Sunday, April 07, 2013

Dr. Indre Viskontas and the reshuffled brain

Dr. Indre Viskontas with the the "Painted Ladies"
A couple of weeks ago, Selene and I met Dr. Indre Viskontas for coffee in the Fillmore District. Although Indre's BAASICS.3: The Deep End presentation, "Release from Inhibition: The creative impulse in patients with dementia," draws primarily on her neuroscience research experience, she is a scientist and an artist. She earned a PhD from UCLA as well as a Master of Music degree from the San Francisco Conservatory of Music, where she now serves on the faculty.

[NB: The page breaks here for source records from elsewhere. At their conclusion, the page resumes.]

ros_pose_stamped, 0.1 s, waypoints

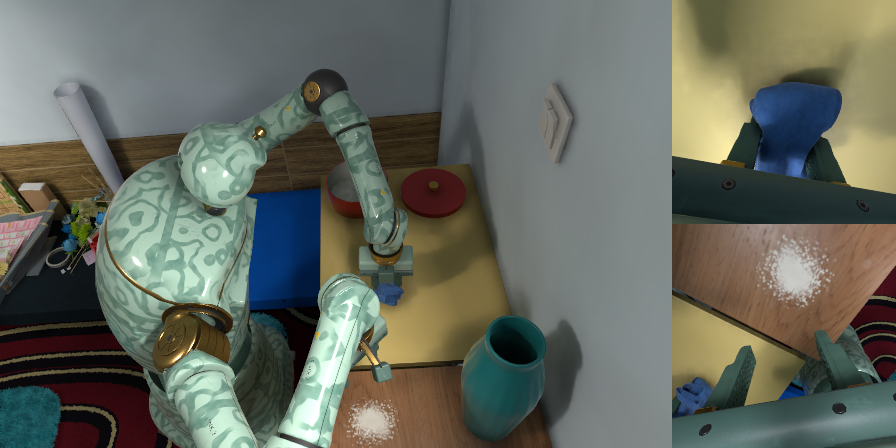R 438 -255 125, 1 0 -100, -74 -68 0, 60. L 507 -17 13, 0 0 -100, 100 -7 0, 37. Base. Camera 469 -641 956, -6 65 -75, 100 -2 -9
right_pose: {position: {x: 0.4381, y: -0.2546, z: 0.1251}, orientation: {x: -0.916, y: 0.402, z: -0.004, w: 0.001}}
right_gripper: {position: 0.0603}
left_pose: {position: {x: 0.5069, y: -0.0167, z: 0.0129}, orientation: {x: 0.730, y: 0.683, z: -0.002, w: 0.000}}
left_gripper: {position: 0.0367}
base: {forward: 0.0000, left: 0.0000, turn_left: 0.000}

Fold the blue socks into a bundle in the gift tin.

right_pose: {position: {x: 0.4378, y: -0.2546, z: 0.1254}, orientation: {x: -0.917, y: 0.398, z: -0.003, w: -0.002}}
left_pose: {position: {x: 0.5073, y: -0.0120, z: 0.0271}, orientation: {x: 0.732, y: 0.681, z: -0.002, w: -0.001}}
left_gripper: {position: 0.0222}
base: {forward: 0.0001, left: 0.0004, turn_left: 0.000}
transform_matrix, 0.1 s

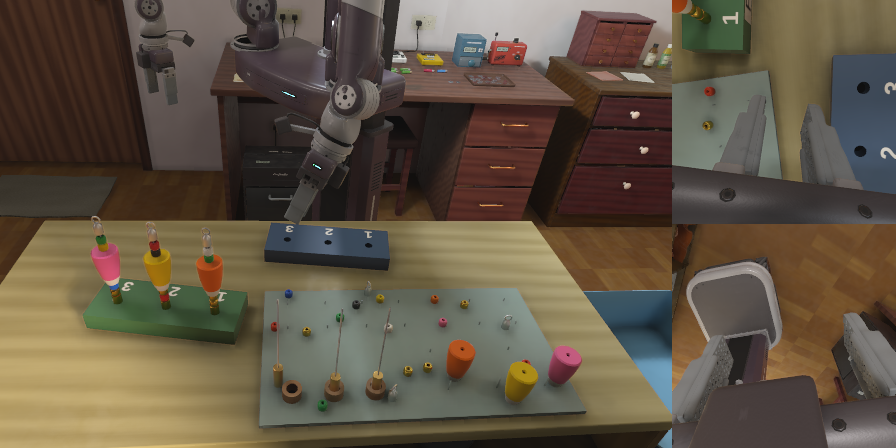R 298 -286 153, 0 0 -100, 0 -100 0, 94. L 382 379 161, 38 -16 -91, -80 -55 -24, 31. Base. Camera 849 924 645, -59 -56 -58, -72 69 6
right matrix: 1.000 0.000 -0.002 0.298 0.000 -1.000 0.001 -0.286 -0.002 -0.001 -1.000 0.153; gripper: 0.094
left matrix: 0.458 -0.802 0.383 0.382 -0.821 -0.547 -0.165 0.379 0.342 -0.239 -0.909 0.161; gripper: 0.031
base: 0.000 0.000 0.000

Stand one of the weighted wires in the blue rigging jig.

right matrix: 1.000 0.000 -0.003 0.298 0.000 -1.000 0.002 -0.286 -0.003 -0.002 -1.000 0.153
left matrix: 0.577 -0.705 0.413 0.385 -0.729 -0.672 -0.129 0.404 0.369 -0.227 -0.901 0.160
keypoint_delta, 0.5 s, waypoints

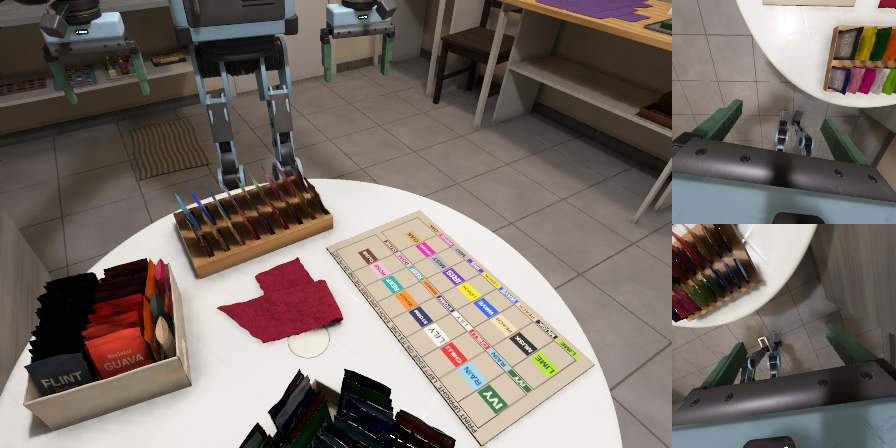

In the course of our conversation, we learned how Indre's experiences as co-host of OWN's Miracle Detectives buttressed her commitment to secular humanism, and about several exciting art and music projects she's currently working on. Mostly, though, we learned about the research Indre did into the workings of creativity in patients with frontotemporal dementia.

As Indre put it, "the brain doesn't break." Instead, it "reshuffles," and in many cases that reshuffling results in the loss of one or several skills/abilities -- word comprehension or impulse control, for example -- yet will "enable [the patients] to be better at something" else. Indre stressed that each patient is distinct, but that similarities across the patient body suggest some universal effects; she'll present her findings on May 6.

Indre is also invested in making science accessible to the general public, and Selene and I will be closely following her work going forward.